Build Essentials

When working with C++, like any other language, a complete toolchain is required. A typical toolchain includes a compiler (e.g., g++/clang++/MSVC), an assembler, a linker, and binary utilities (e.g., archivers and inspection tools such as ar, nm, objdump/llvm-objdump). In addition, most real projects rely on a build system to manage dependencies and configurations.

There is one exception though, the Cling used in ROOT. It is built on top of Clang and LLVM, and is a JIT compiler for C++ to allow interpreted execution.

Compiler

The most important component is, of course, the compiler. It bridges the high-level programming languages and low-level machine instructions. And there are assemblers to do more specific translation from assembly to machine code.

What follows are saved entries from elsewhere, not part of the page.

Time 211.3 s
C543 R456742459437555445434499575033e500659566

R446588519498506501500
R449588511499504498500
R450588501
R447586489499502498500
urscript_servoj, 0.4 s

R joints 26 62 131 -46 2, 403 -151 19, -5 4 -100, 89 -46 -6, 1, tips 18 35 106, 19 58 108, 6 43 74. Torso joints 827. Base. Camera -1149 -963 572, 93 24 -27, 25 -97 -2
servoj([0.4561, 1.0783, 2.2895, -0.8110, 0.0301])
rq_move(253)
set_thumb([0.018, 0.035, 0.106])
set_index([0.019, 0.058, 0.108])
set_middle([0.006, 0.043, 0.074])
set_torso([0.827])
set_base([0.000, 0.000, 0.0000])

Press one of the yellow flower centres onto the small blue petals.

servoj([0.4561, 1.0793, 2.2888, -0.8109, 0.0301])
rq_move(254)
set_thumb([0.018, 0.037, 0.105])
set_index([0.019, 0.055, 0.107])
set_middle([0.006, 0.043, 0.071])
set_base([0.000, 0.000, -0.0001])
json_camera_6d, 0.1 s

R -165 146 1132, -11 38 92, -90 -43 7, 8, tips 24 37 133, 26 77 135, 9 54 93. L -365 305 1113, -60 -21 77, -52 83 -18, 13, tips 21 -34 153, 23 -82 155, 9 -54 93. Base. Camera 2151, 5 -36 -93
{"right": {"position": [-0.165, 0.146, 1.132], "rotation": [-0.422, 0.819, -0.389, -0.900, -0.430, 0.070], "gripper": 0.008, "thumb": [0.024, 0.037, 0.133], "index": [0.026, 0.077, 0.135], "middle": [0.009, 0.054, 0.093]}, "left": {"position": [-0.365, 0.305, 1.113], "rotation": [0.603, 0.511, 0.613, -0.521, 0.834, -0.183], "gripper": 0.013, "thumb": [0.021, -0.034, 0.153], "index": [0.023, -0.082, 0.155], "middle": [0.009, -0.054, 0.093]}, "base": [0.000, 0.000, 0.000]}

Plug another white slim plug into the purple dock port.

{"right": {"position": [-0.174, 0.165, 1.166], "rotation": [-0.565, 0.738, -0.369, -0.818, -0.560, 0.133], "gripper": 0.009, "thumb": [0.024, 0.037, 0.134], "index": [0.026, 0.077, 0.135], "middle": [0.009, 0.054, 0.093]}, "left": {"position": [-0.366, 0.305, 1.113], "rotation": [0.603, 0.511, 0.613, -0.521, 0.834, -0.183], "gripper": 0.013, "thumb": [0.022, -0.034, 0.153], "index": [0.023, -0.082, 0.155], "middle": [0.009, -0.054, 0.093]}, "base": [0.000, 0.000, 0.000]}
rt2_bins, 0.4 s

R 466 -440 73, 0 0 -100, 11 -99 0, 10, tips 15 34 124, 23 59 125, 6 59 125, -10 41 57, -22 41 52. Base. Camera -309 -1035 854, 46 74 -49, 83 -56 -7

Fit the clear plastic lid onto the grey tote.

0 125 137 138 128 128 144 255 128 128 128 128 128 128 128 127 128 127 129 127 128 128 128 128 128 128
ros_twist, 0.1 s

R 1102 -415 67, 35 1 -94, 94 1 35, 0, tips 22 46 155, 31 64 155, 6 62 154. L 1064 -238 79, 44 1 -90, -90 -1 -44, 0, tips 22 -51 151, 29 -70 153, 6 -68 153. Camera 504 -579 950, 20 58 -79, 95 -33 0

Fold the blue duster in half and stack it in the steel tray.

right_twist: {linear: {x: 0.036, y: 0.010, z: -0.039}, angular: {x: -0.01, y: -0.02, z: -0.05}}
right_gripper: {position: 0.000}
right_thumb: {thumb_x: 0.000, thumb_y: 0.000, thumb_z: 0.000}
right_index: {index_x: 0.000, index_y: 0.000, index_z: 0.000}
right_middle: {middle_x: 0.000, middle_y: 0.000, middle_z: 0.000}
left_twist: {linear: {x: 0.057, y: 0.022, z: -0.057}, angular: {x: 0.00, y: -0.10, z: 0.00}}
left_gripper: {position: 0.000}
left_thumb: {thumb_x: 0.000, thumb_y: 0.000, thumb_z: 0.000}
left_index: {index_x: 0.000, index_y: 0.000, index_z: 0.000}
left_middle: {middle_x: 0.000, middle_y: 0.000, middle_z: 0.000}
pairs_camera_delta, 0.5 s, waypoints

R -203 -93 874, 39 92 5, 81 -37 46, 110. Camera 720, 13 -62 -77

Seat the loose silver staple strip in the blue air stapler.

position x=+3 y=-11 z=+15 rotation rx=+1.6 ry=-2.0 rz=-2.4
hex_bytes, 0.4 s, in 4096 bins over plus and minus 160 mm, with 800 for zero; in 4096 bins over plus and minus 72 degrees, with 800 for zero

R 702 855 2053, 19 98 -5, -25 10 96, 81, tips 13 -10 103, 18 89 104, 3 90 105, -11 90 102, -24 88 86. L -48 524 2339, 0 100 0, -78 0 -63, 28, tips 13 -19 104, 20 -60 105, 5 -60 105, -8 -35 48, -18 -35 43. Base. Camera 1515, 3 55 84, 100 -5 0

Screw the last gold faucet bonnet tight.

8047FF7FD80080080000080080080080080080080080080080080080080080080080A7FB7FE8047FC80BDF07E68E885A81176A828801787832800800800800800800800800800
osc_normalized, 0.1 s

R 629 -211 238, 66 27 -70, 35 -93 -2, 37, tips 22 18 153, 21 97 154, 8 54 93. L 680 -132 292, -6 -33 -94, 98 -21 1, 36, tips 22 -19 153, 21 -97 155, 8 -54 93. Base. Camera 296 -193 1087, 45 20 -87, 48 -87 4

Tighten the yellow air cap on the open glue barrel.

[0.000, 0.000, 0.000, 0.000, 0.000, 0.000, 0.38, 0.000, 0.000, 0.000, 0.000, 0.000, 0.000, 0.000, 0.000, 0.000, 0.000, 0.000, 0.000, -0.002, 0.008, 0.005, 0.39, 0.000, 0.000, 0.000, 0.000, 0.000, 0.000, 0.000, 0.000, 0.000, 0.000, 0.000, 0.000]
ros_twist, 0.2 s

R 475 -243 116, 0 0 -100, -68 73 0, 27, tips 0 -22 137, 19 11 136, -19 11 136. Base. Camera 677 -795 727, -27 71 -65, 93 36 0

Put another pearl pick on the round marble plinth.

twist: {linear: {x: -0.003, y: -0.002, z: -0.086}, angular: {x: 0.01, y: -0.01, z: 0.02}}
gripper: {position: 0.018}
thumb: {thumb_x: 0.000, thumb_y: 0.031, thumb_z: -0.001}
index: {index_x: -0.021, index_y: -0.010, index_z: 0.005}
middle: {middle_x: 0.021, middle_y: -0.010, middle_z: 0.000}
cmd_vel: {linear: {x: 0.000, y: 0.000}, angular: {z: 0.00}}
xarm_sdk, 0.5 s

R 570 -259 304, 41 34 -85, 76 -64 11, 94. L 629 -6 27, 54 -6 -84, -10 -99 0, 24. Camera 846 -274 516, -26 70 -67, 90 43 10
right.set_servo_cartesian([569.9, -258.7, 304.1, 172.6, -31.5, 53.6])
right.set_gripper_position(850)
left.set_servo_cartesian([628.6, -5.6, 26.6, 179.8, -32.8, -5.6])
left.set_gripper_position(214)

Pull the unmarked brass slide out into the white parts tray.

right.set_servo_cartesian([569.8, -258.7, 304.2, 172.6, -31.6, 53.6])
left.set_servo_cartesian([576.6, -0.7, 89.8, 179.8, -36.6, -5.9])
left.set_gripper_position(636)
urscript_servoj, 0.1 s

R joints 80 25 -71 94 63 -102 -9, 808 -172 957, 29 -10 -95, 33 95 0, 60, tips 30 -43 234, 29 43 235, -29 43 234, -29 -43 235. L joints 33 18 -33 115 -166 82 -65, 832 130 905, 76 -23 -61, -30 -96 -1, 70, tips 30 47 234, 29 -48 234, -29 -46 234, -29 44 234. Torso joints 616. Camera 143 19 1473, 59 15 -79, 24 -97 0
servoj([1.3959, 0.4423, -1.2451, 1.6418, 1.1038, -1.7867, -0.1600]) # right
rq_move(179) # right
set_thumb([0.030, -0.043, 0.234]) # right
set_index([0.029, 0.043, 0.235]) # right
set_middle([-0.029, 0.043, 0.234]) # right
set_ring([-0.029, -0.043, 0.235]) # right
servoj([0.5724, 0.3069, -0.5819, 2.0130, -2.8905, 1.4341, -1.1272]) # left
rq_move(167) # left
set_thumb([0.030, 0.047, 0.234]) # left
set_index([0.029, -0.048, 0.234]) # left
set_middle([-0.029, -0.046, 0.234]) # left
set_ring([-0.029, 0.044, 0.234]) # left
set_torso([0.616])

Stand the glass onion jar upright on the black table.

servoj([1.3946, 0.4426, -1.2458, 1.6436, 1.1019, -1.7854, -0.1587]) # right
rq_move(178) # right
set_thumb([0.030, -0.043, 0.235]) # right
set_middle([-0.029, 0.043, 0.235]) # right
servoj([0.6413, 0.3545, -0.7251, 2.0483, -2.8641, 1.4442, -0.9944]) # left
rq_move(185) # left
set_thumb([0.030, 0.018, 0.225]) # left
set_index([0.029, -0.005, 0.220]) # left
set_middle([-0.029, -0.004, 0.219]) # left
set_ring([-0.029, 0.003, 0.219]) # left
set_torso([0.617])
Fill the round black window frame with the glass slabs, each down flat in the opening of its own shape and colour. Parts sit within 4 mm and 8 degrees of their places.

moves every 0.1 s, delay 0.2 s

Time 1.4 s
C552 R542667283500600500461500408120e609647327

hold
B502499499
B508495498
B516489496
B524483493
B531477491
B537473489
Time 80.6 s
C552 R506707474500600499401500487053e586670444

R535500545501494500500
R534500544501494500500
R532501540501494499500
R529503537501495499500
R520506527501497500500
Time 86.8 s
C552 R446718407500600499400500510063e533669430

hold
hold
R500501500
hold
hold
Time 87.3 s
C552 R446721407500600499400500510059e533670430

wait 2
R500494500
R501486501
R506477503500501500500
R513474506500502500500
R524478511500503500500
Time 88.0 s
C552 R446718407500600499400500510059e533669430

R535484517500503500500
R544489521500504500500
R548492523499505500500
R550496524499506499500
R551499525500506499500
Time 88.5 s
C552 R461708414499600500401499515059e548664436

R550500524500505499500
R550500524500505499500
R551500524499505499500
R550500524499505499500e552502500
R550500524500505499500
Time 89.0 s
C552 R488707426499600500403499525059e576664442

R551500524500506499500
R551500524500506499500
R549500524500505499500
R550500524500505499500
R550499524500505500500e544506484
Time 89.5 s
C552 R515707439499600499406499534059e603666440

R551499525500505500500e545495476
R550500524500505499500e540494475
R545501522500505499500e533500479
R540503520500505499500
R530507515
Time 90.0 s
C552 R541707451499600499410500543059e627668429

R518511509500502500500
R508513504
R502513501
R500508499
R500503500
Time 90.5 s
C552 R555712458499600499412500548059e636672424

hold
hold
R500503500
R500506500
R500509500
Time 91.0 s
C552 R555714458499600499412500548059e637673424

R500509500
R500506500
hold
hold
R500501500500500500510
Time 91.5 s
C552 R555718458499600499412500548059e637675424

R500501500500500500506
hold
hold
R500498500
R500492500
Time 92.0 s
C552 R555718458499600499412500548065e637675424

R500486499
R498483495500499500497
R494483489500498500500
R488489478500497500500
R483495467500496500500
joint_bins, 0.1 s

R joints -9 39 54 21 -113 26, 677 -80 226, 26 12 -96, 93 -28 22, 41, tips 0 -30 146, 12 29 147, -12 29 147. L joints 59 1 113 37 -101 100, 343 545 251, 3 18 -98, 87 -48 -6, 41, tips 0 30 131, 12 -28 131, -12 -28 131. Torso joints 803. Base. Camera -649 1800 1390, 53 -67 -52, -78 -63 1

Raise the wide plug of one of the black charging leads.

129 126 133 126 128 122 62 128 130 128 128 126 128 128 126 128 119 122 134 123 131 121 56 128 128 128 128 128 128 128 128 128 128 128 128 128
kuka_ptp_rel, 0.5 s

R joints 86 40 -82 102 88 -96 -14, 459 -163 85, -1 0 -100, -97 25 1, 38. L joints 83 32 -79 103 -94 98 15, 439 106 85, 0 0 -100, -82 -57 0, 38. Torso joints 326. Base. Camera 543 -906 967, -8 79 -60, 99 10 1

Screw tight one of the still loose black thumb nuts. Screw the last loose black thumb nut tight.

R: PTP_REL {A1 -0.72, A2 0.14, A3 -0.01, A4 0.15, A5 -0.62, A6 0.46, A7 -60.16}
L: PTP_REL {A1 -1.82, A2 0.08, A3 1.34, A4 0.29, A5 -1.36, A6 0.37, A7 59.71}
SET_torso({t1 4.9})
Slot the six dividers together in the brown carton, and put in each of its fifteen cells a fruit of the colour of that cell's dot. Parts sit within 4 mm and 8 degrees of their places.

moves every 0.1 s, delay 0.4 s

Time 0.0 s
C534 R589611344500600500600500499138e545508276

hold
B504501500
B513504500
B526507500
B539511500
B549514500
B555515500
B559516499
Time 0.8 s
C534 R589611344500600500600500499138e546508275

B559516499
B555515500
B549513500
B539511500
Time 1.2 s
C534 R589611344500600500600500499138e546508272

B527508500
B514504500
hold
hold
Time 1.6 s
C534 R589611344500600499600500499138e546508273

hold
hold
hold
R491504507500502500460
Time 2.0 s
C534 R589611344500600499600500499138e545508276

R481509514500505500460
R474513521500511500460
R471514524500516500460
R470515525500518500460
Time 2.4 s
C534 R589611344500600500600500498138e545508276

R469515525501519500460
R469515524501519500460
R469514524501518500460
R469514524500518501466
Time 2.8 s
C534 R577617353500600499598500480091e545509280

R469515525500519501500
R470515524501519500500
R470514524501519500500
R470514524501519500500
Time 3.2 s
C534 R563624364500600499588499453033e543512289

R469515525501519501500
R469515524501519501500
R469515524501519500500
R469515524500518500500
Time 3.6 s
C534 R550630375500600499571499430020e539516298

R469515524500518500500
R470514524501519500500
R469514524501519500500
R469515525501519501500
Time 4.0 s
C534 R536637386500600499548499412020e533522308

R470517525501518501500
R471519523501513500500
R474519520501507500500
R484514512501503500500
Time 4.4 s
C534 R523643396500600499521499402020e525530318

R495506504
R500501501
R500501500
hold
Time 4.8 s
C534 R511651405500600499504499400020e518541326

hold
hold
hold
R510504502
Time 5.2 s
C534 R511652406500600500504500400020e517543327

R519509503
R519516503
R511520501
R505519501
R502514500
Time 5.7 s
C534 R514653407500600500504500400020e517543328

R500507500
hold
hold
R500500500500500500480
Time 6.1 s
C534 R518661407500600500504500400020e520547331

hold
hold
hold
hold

Beyond translation, the compiler (and its accompanying toolchain) abstracts away differences in architecture and ABI. The output of compilation is usually a relocatable object file (or an intermediate representation), not a final executable. Object files contain code and data in sections (commonly .text, .data, .rodata, etc.), plus symbol and relocation information. They may also carry debug information (e.g., DWARF on many ELF-based platforms).

This separation makes large builds modular: you can compile many translation units independently, then link them together into an executable or a library.

Note that the object file is not executable. It contains data and instructions, but the target addresses of many references are not yet resolved. An executable needs these addresses resolved, which is the job of the linker.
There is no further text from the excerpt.